"Hello ladies!" she bellowed to her seated buddies, as she struggled to squeeze past their bended knees. "How's everyone tonight?" She landed with a thud in her seat, banging the back of my chair on her way down, laughing merrily as she tumbled.
Her noisy arrival was just the opening salvo of her evening-long battle to overshadow the kids on stage, and to drown out Tchaikovsky's music. While the young dancers were prancing around receiving their gifts from Drosselmeier, the woman loudly caught up with what her pals had been doing lately. Around the time the dancing grandparents did their comically arthritic spin across the stage, Ms. Big Voice decided to go to the bathroom. It was déjà vu all over again: She crashed into all her neighbors on her way back out, squealing as she went.
Tucson's performing arts are growing up, but the city's audiences are mysteriously growing more immature. There's a disconnect between audience bad behavior and the town's high-quality arts, in the realms of dance, classical music, opera and theater. Local dance troupes are proliferating, and Ken Foster at UApresents has been indefatigable in bringing high-level ballet, modern and ethnic to town. In 2002 alone he's lassoed most of the big-name modern troupes, from Mark Morris to Alvin Ailey to Bill T. Jones to Ron K. Brown. These star attractions in turn draw ever-bigger crowds. But the trouble with this kind of blockbuster success--and the growing popularity of the arts--is that people like Noisy Woman flock to events they apparently care little about. And they haven't a clue how to behave.
Noisy Woman is hardly alone. One of my all-time best bad-behavior stories dates from the Yo Yo Ma concert of several years ago. I had seats just feet away from the great cellist, who sat alone on the Centennial Hall stage playing Bach's cello suites. The music was incomparable, but my bored neighbor (whose ticket, like mine, had cost $60) spent the concert poring through her program, crackling each page as she went. More recently, at the Bill T. Jones solo show, the young teen in front of me repeatedly twirled a long lock of her hair in my face, obscuring my view of one of the leading lights of modern dance.
The stories go on and on. A pair of drunken teen-agers stinking of whiskey lurched into the row behind me at the Yin Mei Dance show at Pima West Center for the Arts. They spent the whole of this austere, quiet show laughing raucously and kicking the backs of the chairs in front of them. A duo of moms at the Tucson Regional Ballet's charming Southwest Nutcracker kept up a running commentary on each and every young dancer in the show. An elderly lady at a Tucson Symphony Orchestra concert absent-mindedly crinkled the pink paper bag that contained a CD she'd bought at intermission.

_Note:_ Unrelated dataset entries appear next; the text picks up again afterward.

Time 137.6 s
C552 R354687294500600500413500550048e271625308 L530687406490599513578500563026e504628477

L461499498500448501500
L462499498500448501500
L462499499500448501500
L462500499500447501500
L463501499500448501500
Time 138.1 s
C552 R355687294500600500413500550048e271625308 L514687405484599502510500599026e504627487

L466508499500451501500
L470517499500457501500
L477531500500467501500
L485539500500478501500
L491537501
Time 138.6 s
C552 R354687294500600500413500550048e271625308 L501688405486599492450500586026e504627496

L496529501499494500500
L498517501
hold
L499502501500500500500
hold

And at Arizona Theatre Company's production of The Fantasticks, the couple next to me talked animatedly long after the orchestra launched into the first tune. Before too long, the woman fell asleep, her slumbers punctuated only by her loud snoring. (Admittedly, the show was a little dull, but still.) She woke up near the end of Act One and, rejuvenated by her nap, started rubbing her date's foot provocatively in her lap. Mercifully, her ministrations seemed to work. Eager to finish the erotic labors they had begun in the theater, the couple did not return after intermission.

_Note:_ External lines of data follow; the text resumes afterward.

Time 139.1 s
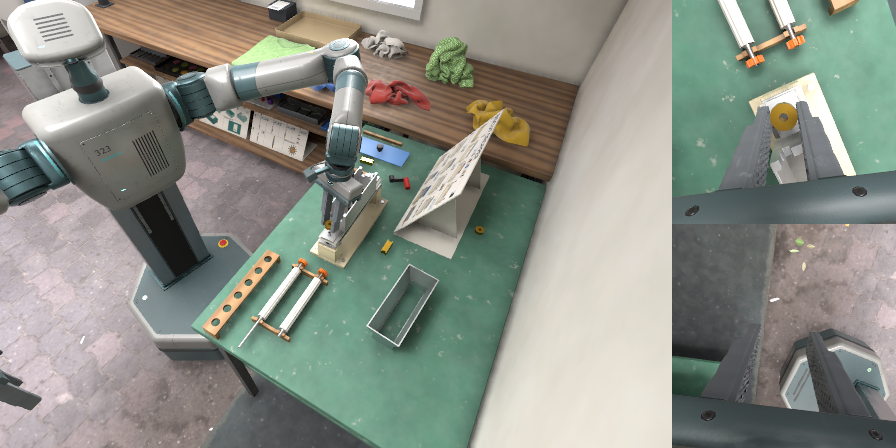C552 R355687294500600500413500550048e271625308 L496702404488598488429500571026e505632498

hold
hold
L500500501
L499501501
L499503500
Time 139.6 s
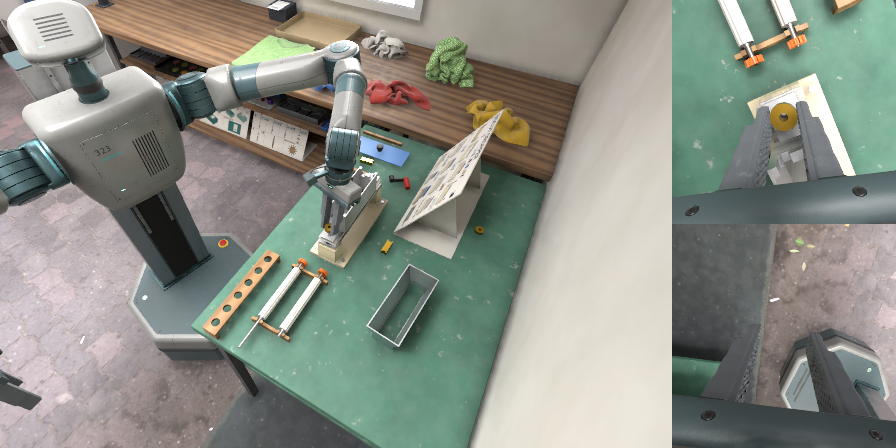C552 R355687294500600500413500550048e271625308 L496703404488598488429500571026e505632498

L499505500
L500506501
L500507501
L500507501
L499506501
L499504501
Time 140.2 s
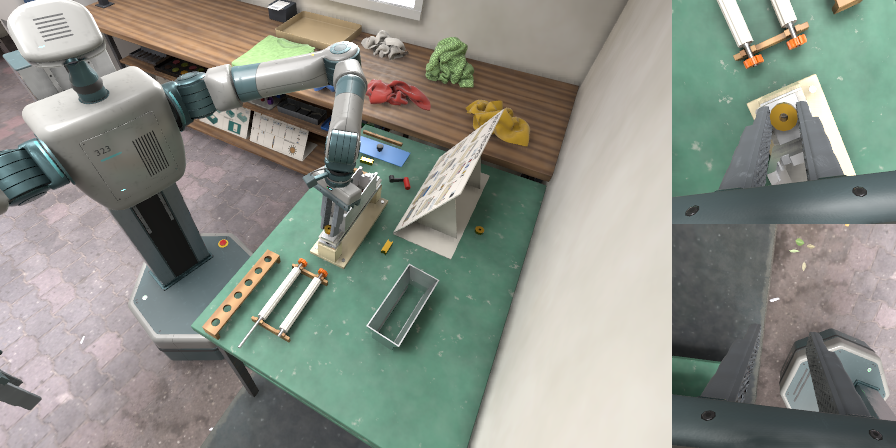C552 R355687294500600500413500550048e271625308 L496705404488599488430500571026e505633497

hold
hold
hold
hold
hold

What to do? What to do? I can't begin to understand why people spend big bucks on shows they have no interest in watching or hearing. It's not much fun to act the cranky arts cop, but more often than not I end up delivering a sharp "shhh" to these ninnies, holding a finger to my mouth. Most offenders quiet down in embarrassment, but some get indignant. When I asked the Bill T. Jones hair-twirler to stop, her outraged mother turned and gave me a glacial glare, which she repeated at regular intervals for the rest of the concert. Noisy Woman was a tough case. I turned to shush her, but she was so involved in an animated conversation with her friend she didn't even notice my angry gestures. I had to tap her knee, and spell it out for her.

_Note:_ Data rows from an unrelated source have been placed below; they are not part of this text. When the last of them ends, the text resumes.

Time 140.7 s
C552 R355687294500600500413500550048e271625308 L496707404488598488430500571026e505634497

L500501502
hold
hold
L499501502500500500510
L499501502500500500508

"Will you please be quiet?" I hissed. She was astounded at my effrontery. "Excuse me?" she demanded incredulously.
Concert halls could help. They shouldn't seat late-comers. Let them alight in a rear row until an appropriate interval in the action. TSO should lose the noisy trinket bags. And when presenters make announcements before the show, cautioning people to turn their cell phones off, they should ask them to shut their mouths as well.
At a recent holiday concert at University/Rincon High School, the estimable bandleader Lewis Dexter took a moment to scold the parents preemptively before the music even began. (Teachers can do this.) This is not television, he said sternly, this is live music. These kids have been working hard. So be quiet and pay attention.
I thought I'd died and gone to arts heaven. Finally! Reinforcements! But did it work? No, indeedy. The dad in front of me decided to catch up on his paperwork during the concert, paying his bills while the kids played music. Then right at the finale of a selection from The Nutcracker (what is it about Nutcrackers?), this dad decided to tear his discarded papers in half. One by one by one. Rip by rip by rip. Noisy Woman would have felt right at home.